CHOWTEST.RPF

The CHOWTEST.RPF example demonstrates a number of forms of "Chow" tests. The underlying regression is of per capita expenditure (PCEXP) on per capita aid (PCAID) and per capita income (PCINC) for the 50 U.S. states. It tests for a difference in the regression for the large vs the small states. Large states are those with a population (POP) above 5,000 (in thousands). The PCEXP series needs to be computed from the raw expenditure value (EXPEND) divided by population:

open data states.wks

data(org=col,format=wks) 1 50 expend pcaid pop pcinc

set pcexp = expend/pop

With this data set (and most cross section data sets), use the option SMPL to do the subsample regressions. With time series data sets, you can handle most sample splits with different start and end parameters on LINREG.

Method One: F Test by Separate Regressions

Doing an F test by separate regressions requires running three regressions (each subsample plus the full sample) and constructing an F statistic from the summary statistics from those. The values of the variables %RSS and %NDF are the ones we need. RSSLARGE, RSSSMALL and RSSPOOL are the residual sums of squares of the large state, small state and pooled regressions. Similar variables are defined for the degrees of freedom. The value for the unrestricted regression is the sum for the split samples.

linreg(smpl=pop<5000) pcexp

# constant pcaid pcinc

compute rsssmall=%rss , ndfsmall=%ndf

linreg(smpl=pop>=5000) pcexp

# constant pcaid pcinc

compute rsslarge=%rss , ndflarge=%ndf

linreg pcexp

# constant pcaid pcinc

compute rsspool=%rss

The test statistic is then computed and displayed with

compute rssunr=rsssmall+rsslarge , ndfunr=ndfsmall+ndflarge

compute fstat = ( (rsspool-rssunr)/%nreg ) / (rssunr/ndfunr)

cdf(title="Chow test for difference in large vs small") $

ftest fstat %nreg ndfunr

Method Two: F Test by SWEEP

While it might be overkill in this case, the SWEEP instruction is very useful when you need a regression which is split into more than two categories.
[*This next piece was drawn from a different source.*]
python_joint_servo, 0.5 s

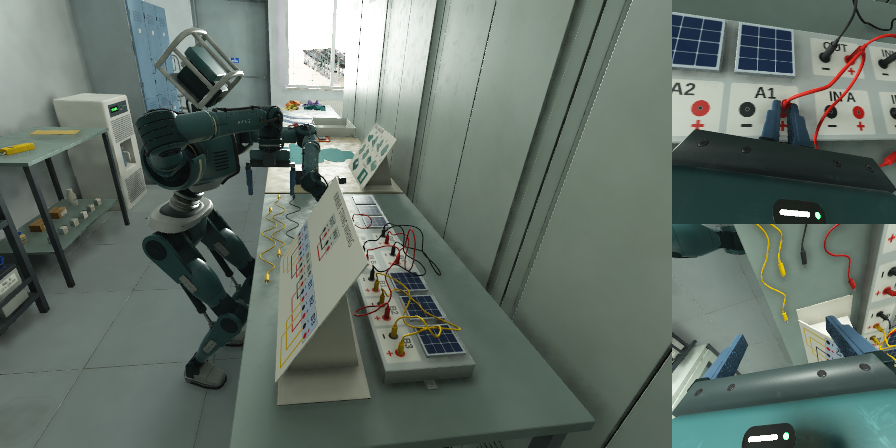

To use it, you must create a series with different values for each category in the sample split:

set sizes = %if(pop<5000,1,2)

Then use SWEEP with the option GROUP=category series. The first supplementary card has the dependent variable (there could be more than one in a systems estimation) and the second has the explanatory variables. This will do a separate regression on each category. Save the covariance matrix of the residuals (in this case a $1 \times 1$ matrix, since there is only the one “target” variable):

sweep(group=sizes,cvout=cv)

# pcexp

# constant pcaid pcinc

The sum of squared residuals will be %NOBS times the 1,1 element of the covariance matrix. The number of explanatory variables is in %NREG, while the total number of regressors across categories is in %NREGSYSTEM so the unrestricted degrees of freedom is the number of observations less that. Note that this relies upon the RSSPOOL value from above (for the full sample regression). (Output. Note that SWEEP produces no printed output).

compute rssunr=cv(1,1)*%nobs

compute ndfunr=%nobs-%nregsystem

compute fstat = ( (rsspool-rssunr)/%nreg ) / (rssunr/ndfunr)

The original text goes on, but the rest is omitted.